Culpepper to Bills: 'I can be the guy'

Veteran quarterback Daunte Culpepper says he feels he can still help a team. Jim McIsaac/Getty Images

ORLANDO, Fla. -- I spoke with the NFL's most proactive free agent Monday.

Daunte Culpepper strolled around the Ritz-Carlton Orlando Grande Lakes, happy to be recognized and hoping to plant an idea.

Culpepper doesn't have an agent. The three-time Pro Bowler represents himself, and what better way to market himself to prospective employers by attending the NFL owners meetings, a convention of executives and head coaches from all 32 teams?

"I'm here," Culpepper said, "to maybe have some conversations with whoever it may be, GMs or player personnel guys or head coaches, just to reiterate that I'm available and see if there were any situations where I can be brought in to contribute to an organization."

I asked Culpepper what clubs he wanted to make it a point to speak with. After a broad smile, the Buffalo Bills were the first to tumble from his lips. In fact, they were the only club he mentioned.

"I would love to talk to Buffalo," Culpepper said. "I don't know if they'd have an open mind, but I'd love to talk to them. I would love to have a chance to compete there.

"Give me the opportunity. I can be the guy."

Culpepper is well aware the Bills have an unsettled quarterback situation. They have three who started at least one game last year. Trent Edwards was former coach Dick Jauron's choice to start the season. Ryan Fitzpatrick was interim coach Perry Fewell's preference. Brian Brohm started a game because of injuries.

None, however, seem to appeal to new general manager Buddy Nix or head coach Chan Gailey.

"They haven't made any moves at quarterback," Culpepper said.

Earlier on Monday, in the same hallway I interviewed Culpepper, I asked Nix if the Bills' opening-day quarterback was on their roster.

"I have no idea," Nix replied. "I really don't know. I know that's what we got now, and it's open. Chan's made that clear. We're going to see who comes out. The fact that those are the three guys we got, we like all three of them, all of them got redeeming qualities, but if something else comes available, we might add a fourth to the mix. I don't know."

Culpepper's available. That's the whole point of his trip to Orlando from his home in Fort Lauderdale, Fla. He never has attended the owners meetings before to shop his services.

"It's definitely humbling, but it's exciting to see everybody here," Culpepper said. "Hopefully, I can get some positive feedback and something would come from it.

"It's a process. I represent myself, so I figure I've got to do the things my agent would be doing. I put in the calls, but to be able to come to a place where everybody is here, just to talk, I think it would be very positive."
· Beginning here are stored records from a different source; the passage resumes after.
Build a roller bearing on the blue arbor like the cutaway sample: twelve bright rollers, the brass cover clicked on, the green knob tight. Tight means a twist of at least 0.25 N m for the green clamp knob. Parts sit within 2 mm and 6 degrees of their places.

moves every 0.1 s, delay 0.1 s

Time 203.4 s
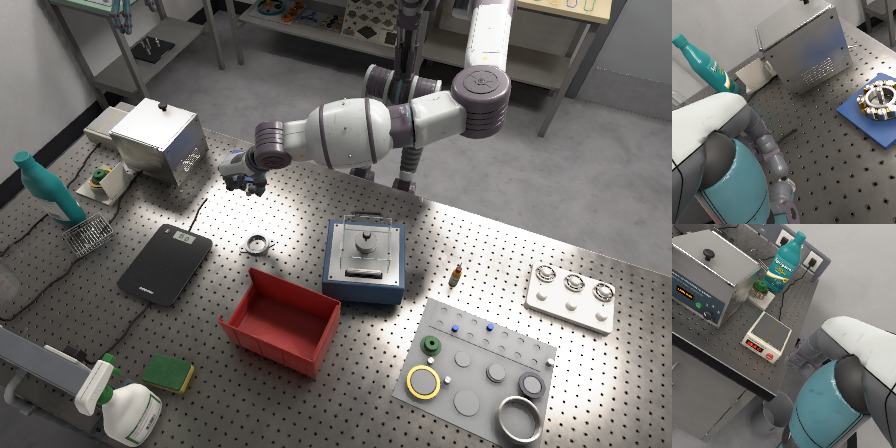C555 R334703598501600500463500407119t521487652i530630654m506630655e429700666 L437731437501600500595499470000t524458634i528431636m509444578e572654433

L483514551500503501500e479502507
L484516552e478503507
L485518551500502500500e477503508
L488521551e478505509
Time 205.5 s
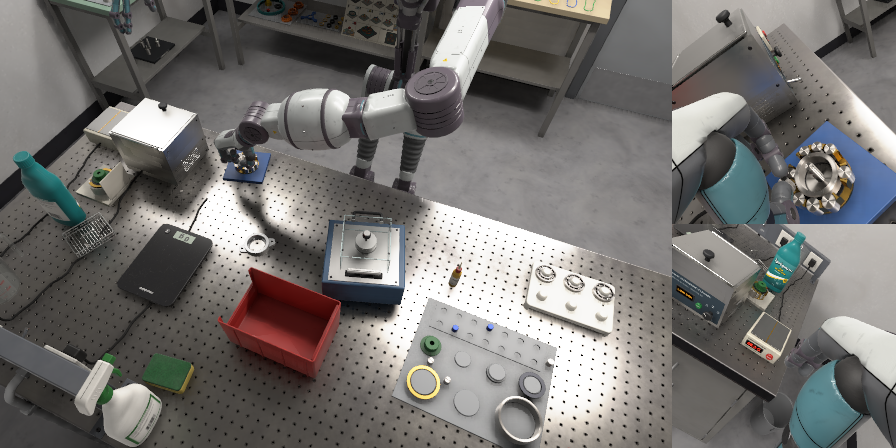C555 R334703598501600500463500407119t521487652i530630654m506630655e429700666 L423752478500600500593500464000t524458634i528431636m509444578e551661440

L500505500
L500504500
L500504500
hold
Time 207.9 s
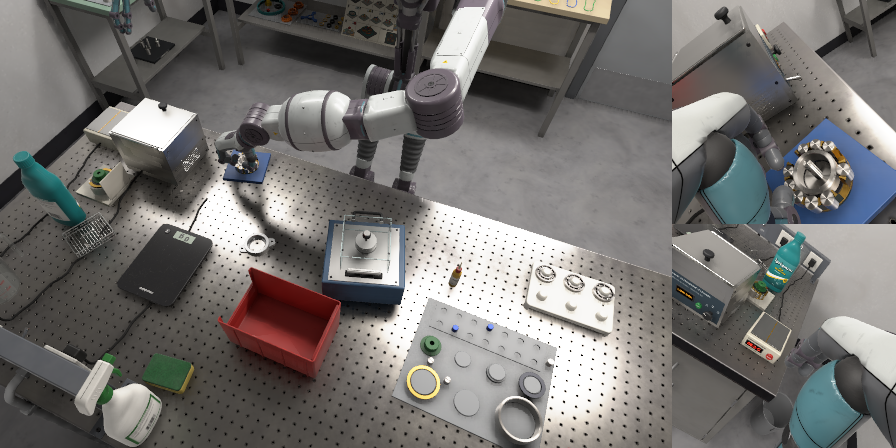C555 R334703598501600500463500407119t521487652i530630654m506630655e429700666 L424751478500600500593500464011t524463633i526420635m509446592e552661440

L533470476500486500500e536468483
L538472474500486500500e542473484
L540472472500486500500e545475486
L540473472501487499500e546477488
In the five seasons since Culpepper threw for 4,717 yards and 39 touchdowns for the Minnesota Vikings, he has been a vagabond, playing with four teams in that span. The Vikings traded him to the Miami Dolphins. He then bounced to the Oakland Raiders and Detroit Lions.
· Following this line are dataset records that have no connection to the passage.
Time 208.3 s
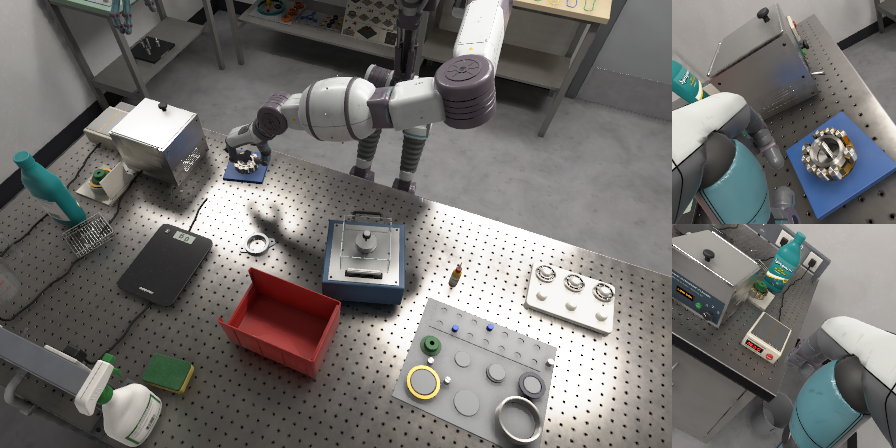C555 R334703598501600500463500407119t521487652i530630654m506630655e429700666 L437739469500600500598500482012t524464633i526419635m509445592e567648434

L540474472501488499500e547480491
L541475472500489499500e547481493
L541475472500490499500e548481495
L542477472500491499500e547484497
He turned 33 in January and claimed he's fully recovered from the knee and foot injuries that have slowed him in seasons past. He said he's ready to work out for any team that wants to take a look-see.
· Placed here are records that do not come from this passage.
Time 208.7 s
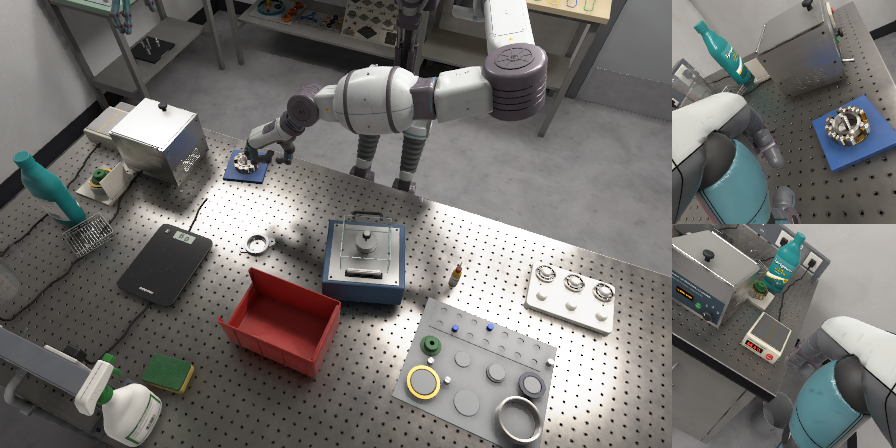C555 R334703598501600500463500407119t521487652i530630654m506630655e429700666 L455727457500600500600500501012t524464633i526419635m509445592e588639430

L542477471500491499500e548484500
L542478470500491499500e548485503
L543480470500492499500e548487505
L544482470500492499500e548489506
As far as AFC East teams, the only one other than the Bills that might have room would be the New England Patriots. Undrafted sophomore Brian Hoyer is the lone reserve behind Tom Brady on the their QB depth chart. The Dolphins and New York Jets have four quarterbacks apiece and youngsters in the starting role.

"I would love to come in and compete for a starting job," Culpepper said. "I feel great physically. I'm 100 percent right now. I'm working on that every day. But whatever the role might be ... If a team needs a veteran backup to come in, either way. I feel I can contribute."